Elle descend vers le lac, vers le ponton aux  planches grises et scintillantes de givre, poussière d’argent. L’eau sombre, moirée de longs reflets verdâtres, lui souffle au visage une haleine fétide. Les barques colorées de l’été ont disparu, et les groupes nonchalants, les familles, les amoureux. La torsion dans son ventre a repris, elle gémit, elle s’assoit sur le banc, sous le saule, elle couche son ventre sur ses cuisses, elle se parle, tente de s’apaiser : “Calme-toi, mon petit, calme-toi, ça va aller.” Elle se berce longuement, la douleur est rebelle au balancement, elle ne s’endort pas, la bête qui la dévore au-dedans.
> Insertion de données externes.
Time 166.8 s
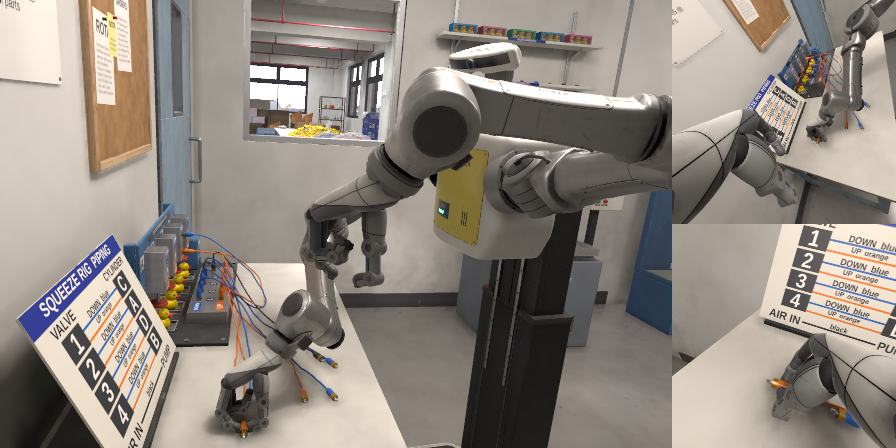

Immobile maintenant, couchée sur ses cuisses, elle relève la tête et tourne son regard à gauche. Sur un panneau délavé, un gros enfant joufflu que le vent gifle avec violence lui tend une glace en forme de fusée, multicolore, saccadée dans les rafales. Elle plonge son regard vers la terre. Les talons de ses bottines délicates se sont enfoncés, ses pieds reposent  parfaitement à plat dans la boue fine, souple comme l’argile que modèlent les doigts des enfants. Fulgurance au plus profond d’elle-même.
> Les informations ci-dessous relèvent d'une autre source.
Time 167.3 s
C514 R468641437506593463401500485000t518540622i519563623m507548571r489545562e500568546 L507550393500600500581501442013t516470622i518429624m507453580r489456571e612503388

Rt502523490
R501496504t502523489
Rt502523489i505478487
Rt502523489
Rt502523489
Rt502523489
Elle regarde à droite. La cabane du loueur de pédalos, la cabane en rondins. Sous l’auvent de planches grossièrement assemblées, il pourrait être là. Il a toujours aimé la regarder sans qu’elle le sache. Ou plus haut, derrière le bosquet de buis qui cache une statue de Diane. Ou dans la roue d’écureuil géante qui dévide indéfiniment, en été, les rires des gamins. Il pourrait être derrière, son regard filtrant entre les lattes, immobile, les mains dans les poches.

La douleur a légèrement reflué. Elle se met debout. Quand elle retire ses pieds de la boue, elle entend un léger bruit de succion et deux petites mares oblongues se forment aussitôt. Elle remonte le sentier bordé d’eucubas. Certains massifs portent des boules rouges parfaitement sphériques, luisantes. “Et-le-fruit-de-tes-entrailles-est-béni.” Elle arrive à la placette circulaire, là où le manège dresse sa tente de toile cirée vert sombre. Sur le toit en forme de cône, un creux rempli d’eau reflète l’argent plombé du ciel. “Poche des eaux.” Un filet d’eau dégouline jusqu’à terre, puis crée un ruisselet qui disparaît dans la boue. Deux rouges-gorges sautillent devant elle. “Egorgés.” La douleur ferraille de nouveau dans son ventre. Elle s’appuie contre le tronc d’un hêtre, doux et plissé comme la peau d’une bête. L’écorce est glacée, sombre, presque aussi sombre que le gant de cuir noir qui la caresse. Un jour, elle n’aura plus peur d’être observée à son insu, un jour elle sera libre de ses mouvements et de ses rêves, pour l’instant elle doit suivre les voies que d’autres ont tracées pour elle, et  obéir à leurs ordres silencieux. Contre elle-même, contre son corps, elle a une fois encore obtempéré. Ce n’est sûrement pas la dernière fois. Mais elle sait qu’un jour viendra où la lumière de ce ciel d’hiver qu’elle aime tant l’enveloppera de sa paix et qu’elle sera libre d’en jouir.

Il n’est pas venu, ou il viendra trop tard. Elle ne l’attend plus. Elle a froid mais la douleur a cessé. Elle remonte l’allée déserte, dépasse les grilles blanches sans jeter un regard au parc derrière elle.